You read what is sent and

char alpha = chr & 0b11011111; // makes alphas lower case
if (( chr >= 'A' ) && ( chr <= 'Z' )
{
// chr is an alphabet -- code for it
}
else if (( chr >= '0' ) && ( chr <= '9' )
{
// chr is a digit -- code for it
}
else if ( chr >= ' ' )
{
// chr is printable -- code for it
}
else
{
// chr is non-printable -- code for it
// maybe you print " 2 digit value "
// in a hex editor I'll see line by line 16 bytes as hex, tab, 16 bytes as printable text or a space. Have you written a hex editor ever? They make file hacking easier.
}

I got DFPlayer minis to handle music but can't get at meta-data like titles from the on-module micro-SD let alone files I would keep on there. Oh well, saves on a display.

No, but I know stuf... Did some partition tables and all kind of wireless transmissions be
before. I learned a lot out off that. But there is always something new...

I have that too, but with the knowlegge I have now (wireless) I building it myself.

I don't get that. It's a 2 byte string. 10 and 0

I'm pretty sure that if you run this

const char* data = "\n";

void setup() {
  Serial.begin(115200); Serial.println();
  Serial.print("size of data = "); Serial.println(sizeof data);
  for (byte i = 0; i < sizeof data; i++)  {
    Serial.print(i); Serial.print(" -> "); Serial.println((byte) data[i]);
  }
}

void loop() {}

the Serial monitor will tell you

size of data = 2
0 -> 10
1 -> 0
1 Like

Are you running an ARMduino? Maybe Teensy3.2 or higher?

I prefer simpler, slower, more robust and come in DIP AVR's.
Can't do this with ARM!

Oh... that could be it.
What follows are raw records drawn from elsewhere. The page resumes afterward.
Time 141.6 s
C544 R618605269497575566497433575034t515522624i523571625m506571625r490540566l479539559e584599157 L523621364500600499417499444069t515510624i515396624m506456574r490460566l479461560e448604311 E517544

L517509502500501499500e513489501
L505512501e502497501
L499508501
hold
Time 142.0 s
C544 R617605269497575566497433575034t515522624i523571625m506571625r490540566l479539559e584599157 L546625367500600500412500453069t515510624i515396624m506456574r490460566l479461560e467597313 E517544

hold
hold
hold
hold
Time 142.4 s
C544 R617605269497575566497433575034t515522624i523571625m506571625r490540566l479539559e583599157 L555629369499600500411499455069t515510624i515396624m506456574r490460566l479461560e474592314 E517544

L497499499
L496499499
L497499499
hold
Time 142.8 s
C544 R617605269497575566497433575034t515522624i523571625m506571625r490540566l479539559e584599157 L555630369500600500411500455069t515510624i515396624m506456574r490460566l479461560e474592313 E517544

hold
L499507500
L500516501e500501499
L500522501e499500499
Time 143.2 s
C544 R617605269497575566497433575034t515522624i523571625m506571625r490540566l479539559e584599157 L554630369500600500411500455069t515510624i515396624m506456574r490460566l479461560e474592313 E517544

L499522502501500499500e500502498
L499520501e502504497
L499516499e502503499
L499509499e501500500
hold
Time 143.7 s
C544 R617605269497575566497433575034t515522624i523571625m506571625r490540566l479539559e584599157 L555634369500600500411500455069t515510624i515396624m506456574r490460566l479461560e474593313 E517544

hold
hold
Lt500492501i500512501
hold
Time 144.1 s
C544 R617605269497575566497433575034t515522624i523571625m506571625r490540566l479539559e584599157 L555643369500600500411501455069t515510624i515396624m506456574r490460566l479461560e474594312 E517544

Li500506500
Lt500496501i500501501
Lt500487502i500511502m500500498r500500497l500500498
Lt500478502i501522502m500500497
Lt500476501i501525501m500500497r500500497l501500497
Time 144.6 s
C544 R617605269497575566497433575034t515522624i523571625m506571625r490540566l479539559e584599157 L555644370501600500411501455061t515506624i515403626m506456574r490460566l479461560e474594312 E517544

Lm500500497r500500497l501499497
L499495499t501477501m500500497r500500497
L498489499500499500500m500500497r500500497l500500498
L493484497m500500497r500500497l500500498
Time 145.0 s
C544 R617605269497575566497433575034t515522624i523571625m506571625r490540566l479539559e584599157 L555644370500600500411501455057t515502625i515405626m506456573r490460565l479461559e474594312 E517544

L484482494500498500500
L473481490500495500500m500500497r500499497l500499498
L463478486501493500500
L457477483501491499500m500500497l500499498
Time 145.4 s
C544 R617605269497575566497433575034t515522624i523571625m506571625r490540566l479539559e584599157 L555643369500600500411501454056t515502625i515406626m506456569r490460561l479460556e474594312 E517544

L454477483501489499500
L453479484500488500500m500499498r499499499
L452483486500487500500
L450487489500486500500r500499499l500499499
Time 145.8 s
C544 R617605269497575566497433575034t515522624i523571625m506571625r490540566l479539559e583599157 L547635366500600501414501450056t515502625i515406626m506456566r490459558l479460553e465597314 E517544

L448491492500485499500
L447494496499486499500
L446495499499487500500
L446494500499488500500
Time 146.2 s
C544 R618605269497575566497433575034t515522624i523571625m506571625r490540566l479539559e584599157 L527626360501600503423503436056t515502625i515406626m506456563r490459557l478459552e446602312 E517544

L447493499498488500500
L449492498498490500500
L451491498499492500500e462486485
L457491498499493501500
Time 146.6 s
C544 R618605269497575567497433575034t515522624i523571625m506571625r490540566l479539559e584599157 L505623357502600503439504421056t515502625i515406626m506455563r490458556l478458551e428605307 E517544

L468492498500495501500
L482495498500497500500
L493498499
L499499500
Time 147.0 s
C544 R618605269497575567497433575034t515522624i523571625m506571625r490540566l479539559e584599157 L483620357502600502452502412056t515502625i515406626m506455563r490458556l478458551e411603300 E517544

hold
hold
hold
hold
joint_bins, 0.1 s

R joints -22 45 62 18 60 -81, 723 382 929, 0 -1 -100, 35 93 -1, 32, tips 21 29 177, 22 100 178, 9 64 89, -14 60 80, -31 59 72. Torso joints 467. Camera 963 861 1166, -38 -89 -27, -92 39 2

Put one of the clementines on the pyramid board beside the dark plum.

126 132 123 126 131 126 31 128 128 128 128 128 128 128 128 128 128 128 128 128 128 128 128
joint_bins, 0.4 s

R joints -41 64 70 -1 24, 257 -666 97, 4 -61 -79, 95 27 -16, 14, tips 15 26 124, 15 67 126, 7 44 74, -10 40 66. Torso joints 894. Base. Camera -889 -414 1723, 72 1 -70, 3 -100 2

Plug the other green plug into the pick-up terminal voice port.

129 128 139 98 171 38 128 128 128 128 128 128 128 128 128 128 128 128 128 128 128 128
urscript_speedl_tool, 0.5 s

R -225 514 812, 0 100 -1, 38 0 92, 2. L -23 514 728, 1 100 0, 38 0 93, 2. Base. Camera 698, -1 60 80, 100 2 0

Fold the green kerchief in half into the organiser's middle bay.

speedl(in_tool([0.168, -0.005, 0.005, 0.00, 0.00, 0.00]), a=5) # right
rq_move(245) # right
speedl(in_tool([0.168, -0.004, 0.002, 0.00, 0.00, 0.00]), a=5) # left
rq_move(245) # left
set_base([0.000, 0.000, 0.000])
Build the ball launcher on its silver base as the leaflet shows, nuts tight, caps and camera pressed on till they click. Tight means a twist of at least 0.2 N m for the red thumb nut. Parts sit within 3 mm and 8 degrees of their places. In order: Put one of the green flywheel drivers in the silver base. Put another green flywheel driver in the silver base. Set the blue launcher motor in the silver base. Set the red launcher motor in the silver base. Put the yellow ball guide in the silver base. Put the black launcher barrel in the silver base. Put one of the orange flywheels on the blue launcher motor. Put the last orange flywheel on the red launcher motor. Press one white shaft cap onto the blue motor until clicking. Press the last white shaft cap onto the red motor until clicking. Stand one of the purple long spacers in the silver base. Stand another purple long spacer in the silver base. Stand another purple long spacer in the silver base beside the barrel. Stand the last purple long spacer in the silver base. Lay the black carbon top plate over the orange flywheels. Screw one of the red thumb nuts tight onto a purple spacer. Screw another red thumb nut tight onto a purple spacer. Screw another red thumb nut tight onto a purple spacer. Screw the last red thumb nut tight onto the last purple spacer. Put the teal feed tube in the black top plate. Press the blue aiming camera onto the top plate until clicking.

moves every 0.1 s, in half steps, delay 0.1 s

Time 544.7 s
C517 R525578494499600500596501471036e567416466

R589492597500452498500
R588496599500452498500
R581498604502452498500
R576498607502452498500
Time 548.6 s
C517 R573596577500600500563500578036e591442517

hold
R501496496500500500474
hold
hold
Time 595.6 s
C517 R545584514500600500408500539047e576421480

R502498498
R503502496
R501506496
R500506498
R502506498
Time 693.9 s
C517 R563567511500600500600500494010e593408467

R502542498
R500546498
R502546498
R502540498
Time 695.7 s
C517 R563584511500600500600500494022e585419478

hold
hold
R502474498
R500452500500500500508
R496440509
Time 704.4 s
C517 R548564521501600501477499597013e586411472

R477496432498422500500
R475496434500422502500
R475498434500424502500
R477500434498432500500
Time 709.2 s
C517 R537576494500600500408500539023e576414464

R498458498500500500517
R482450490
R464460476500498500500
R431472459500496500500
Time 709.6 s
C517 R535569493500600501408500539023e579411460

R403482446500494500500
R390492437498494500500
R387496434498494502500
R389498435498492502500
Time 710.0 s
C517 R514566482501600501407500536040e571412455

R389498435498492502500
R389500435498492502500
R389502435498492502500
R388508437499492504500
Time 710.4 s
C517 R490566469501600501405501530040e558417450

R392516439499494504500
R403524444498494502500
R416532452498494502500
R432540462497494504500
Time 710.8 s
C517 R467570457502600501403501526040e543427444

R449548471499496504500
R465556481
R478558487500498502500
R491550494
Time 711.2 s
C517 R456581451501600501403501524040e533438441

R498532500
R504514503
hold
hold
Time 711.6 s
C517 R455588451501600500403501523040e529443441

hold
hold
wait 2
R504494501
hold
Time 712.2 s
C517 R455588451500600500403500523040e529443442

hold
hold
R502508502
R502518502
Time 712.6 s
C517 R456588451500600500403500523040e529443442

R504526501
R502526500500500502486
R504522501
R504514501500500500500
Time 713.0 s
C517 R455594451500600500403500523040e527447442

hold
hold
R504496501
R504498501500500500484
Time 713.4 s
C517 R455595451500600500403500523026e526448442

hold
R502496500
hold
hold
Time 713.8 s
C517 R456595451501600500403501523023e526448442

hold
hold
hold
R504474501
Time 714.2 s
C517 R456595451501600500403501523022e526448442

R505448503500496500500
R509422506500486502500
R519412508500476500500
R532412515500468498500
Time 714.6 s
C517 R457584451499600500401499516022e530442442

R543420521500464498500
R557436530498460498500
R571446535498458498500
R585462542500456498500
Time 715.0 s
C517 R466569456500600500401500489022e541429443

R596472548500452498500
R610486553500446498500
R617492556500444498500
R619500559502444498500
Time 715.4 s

I only get 10. Than I need to see or it is an array or not... Not sure how I going to do that with DbFile.available()) But I don't know. I did some research and this is what I found

Line feed (LF)

and this is for the 0

Boundary Neutral BN

Note: I can't find it together in the asci table under 2 bytes. and I can't find much about formating field seperators in bytes.

10 is the ASCII linefeed character.
0 is an ASCII null, but in this case it is used as the value that indicates the end of a null-terminated char array.
Only the linefeed will be send, the null terminates the print function.

With a single character, '\n' with single quotes will work as well.

Seems a reasonable explanation where I was looking for. Thanks.

"\n" is a C string, ends with a NULL char, 0. Hence a 10 and a 0.

'\n' is a char with value 10.

" is not '

since I got it the fix size working and I know I have engoug allocated and I could have max 65,534 files in one folder with a fat32 . I want to make something like this.

Make an array with int_32 for the amound of titles and char array for the title itself.

Or as text...

char (*pTitle)[MaxTitleLength]
char Title[MaxTitleLength] ;
char chr;

Title[cntLetter] = chr;//for filling each character

Title[cntLetter+1] = '\0'
pTitle= &Title;

What I get is that the first is filled and the rest are empty, so I m not filling in the right I think. Or I diden't preserve the memorie right.

You should ask yourself what is a realistic usable max number of file and go for that and just ignore files beyond that number for example (and issue a warning).

Ok. I will do that. Could you answer my question... I am just curious to know that..

In de meantime I dit this an see I am not getting furder that overriding the first one each time. How can I add multieple string to a pointer?